Better plain ViT baselines for ImageNet-1k

Published 3 May 2022 in cs.CV | (2205.01580v1)

Abstract: It is commonly accepted that the Vision Transformer model requires sophisticated regularization techniques to excel at ImageNet-1k scale data. Surprisingly, we find this is not the case and standard data augmentation is sufficient. This note presents a few minor modifications to the original Vision Transformer (ViT) vanilla training setting that dramatically improve the performance of plain ViT models. Notably, 90 epochs of training surpass 76% top-1 accuracy in under seven hours on a TPUv3-8, similar to the classic ResNet50 baseline, and 300 epochs of training reach 80% in less than one day.

Abstract PDF Upgrade to Chat

Citations (99)

View on Semantic Scholar

Summary

The paper's main contribution is showing that simple training tweaks and data augmentation can boost plain ViT performance, reaching over 76% top-1 accuracy in under seven hours.
The authors implement methodological changes like reducing batch size, replacing the class token with global average pooling, and adopting fixed sine-cosine positional embeddings.
Experimental results demonstrate that these streamlined adjustments enable competitive performance against methods like ResNet50 while lowering computational complexity.

Better Plain ViT Baselines for ImageNet-1k

The paper "Better plain ViT baselines for ImageNet-1k" presents an intriguing reevaluation of the Vision Transformer (ViT) training framework on the ImageNet-1k dataset. Contrary to prevailing assumptions that effective ViT performance requires sophisticated regularization and vast pre-training datasets, this study demonstrates that standard data augmentation alone can significantly enhance performance.

Key Contributions

The authors identify and implement a series of minor modifications to the ViT training regimen that markedly improve its efficacy. The primary focus is to simplify the ViT baseline while retaining competitive performance when compared to established methods like ResNet50 and other contemporary ViT implementations.
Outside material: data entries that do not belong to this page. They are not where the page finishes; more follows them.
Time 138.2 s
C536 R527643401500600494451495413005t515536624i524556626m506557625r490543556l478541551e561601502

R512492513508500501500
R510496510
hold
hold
Training Efficiency: Notably, the study achieves over 76% top-1 accuracy in a compressed timeframe of under seven hours using a TPUv3-8, after 90 training epochs. When extended to 300 epochs, the model reaches an impressive 80% top-1 accuracy in less than a day.
Simplified Training Regime: The authors leverage several straightforward adjustments:
- Batch size reduction from 4096 to 1024.
- Adoption of global average pooling (GAP) instead of a class token.
- Fixed 2D sine-cosine positional embeddings in place of learned embeddings.
- Incorporation of RandAugment and Mixup for data augmentation, albeit at conservative levels.
Baseline ViT Setup: A detailed experimental setup maintaining the original architecture underscores the simplicity and effectiveness of carefully chosen hyperparameters without resorting to advanced augmentation or regularization techniques such as dropout, stochastic depth, or high-resolution fine-tuning.

Experimental Validation

The empirical results, represented graphically in Figure 1 of the paper, reveal the efficiency of the proposed adjustments. Comparisons with ResNet50 and other ViT variants confirm the enhanced performance of the refined baseline. Furthermore, Table 1 evaluates the impact of individual modifications using ablation studies, underscoring their cumulative beneficial effect on model accuracy.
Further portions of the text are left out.